Although the City Council approved a revised budget a week before Thanksgiving that called for cuts to social service contracts, how exactly those reductions would be made remained unclear until Broadnax’s Wednesday memo.
But the memo still hasn’t been released to the public. As of 1 p.m. Friday, the memo did not appear on the city’s official distribution webpage, which states the city makes “every reasonable effort to post memos the next business day.”
“Staff have begun the process of notifying impacted partner agencies and organizations regarding the changes to their City contracts via phone calls, virtual meetings, and written notification,” Broadnax said in a statement to the Statesman Friday. “Given the number of impacted organizations, staff wanted to meet with our partner agencies before they heard about any changes through other sources.”
He added that as part of next year’s budget process, the city plans to inventory all contracts across departments that provide social or community services to identify duplication of services, merge similar agreements and ensure “that our investments are fiscally sustainable.”

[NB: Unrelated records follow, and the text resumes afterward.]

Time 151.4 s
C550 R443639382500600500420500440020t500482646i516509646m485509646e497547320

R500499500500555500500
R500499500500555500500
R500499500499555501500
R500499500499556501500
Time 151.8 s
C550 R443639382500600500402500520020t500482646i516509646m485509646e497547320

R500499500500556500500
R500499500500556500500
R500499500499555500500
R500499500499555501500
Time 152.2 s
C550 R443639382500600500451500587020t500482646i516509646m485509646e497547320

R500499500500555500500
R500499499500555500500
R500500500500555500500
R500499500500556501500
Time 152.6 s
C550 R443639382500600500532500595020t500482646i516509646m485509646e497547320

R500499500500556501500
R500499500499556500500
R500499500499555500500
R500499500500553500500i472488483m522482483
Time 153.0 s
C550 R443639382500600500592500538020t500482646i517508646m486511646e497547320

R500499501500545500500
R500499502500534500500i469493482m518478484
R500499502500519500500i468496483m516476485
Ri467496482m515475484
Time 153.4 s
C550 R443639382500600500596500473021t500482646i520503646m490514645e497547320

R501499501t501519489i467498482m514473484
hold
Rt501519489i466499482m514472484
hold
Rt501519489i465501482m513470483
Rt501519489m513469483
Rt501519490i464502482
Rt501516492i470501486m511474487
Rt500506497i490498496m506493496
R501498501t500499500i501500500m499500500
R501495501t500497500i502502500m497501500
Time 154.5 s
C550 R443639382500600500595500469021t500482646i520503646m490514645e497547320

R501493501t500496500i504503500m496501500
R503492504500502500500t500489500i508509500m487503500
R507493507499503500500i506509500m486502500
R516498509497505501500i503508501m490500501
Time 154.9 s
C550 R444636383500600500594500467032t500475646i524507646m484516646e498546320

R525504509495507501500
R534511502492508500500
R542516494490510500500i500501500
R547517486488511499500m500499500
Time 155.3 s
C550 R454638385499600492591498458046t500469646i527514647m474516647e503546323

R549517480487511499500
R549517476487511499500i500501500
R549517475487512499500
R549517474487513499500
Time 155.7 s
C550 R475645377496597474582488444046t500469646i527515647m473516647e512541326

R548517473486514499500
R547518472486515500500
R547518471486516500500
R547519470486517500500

Collazo said the fate of one of her nonprofit’s other city contracts remains unclear. When the nonprofit reached out to Austin Economic Development about possible reductions, she said the department told her group they would reach out next week about joining a call alongside Austin Public Health to nonprofit leaders.
Broadnax’s Wednesday memo states that the city anticipates an additional $16.8 million reduction to the social services contract budget next year, and includes a list of every social services contract and whether or how they will be cut.
City Council Member Ryan Alter said he was also somewhat surprised by how cuts were made.
“I had hoped that we might do slightly more refinement,” he said. “I think given the time that they had, they felt the most appropriate way was basically to do an across-the-board cut.”
Alter said the cuts are a direct result of Prop Q’s failure and “the result of limited resources.”
Collazo said her organization is considering staff-wide pay cuts, changes to its staff health insurance policy and reductions in spots available in their free childcare service.
Moreau, of Foundation Communities, said his organization would “carry on the best we can.”